Department of Biomedical Engineering, University of California, Davis, California 95616, USA.
Med Phys. 2010 Oct;37(10):5530-40. doi: 10.1118/1.3490711.
The accuracy of the system model that governs the transformation from the image space to the projection space in positron emission tomography (PET) greatly affects the quality of reconstructed images. For efficient computation in iterative reconstructions, the system model in PET can be factored into a product of geometric projection and sinogram blurring function. To further speed up reconstruction, fully 3D PET data can be rebinned into a stack of 2D sinograms and then be reconstructed using 2D iterative algorithms. The purpose of this work is to develop a method to estimate the sinogram blurring function to be used in reconstruction of Fourier-rebinned data.
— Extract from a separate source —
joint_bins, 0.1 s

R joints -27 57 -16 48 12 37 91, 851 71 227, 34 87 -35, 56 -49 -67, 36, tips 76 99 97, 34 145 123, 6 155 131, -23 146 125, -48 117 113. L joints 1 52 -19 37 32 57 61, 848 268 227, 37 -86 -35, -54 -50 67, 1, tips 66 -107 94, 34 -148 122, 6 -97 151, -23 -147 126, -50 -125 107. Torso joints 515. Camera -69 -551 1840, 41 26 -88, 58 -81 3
In a previous work, the authors developed an approach to estimating the sinogram blurring function of nonrebinned PET data from experimental scans of point sources. In this study, the authors extend this method to the estimation of sinogram blurring function for Fourier-rebinned PET data. A point source was scanned at a set of sampled positions in the microPET II scanner. The sinogram blurring function is considered to be separable between the transaxial and axial directions. A radially and angularly variant 2D blurring function is estimated from Fourier-rebinned point source scans to model the transaxial blurring with consideration of the detector block structure of the scanner; a space-variant 1D blurring kernel along the axial direction is estimated separately to model the correlation between neighboring planes due to detector intrinsic blurring and Fourier rebinning. The estimated sinogram blurring function is incorporated in a 2D maximum a posteriori (MAP) reconstruction algorithm for image reconstruction.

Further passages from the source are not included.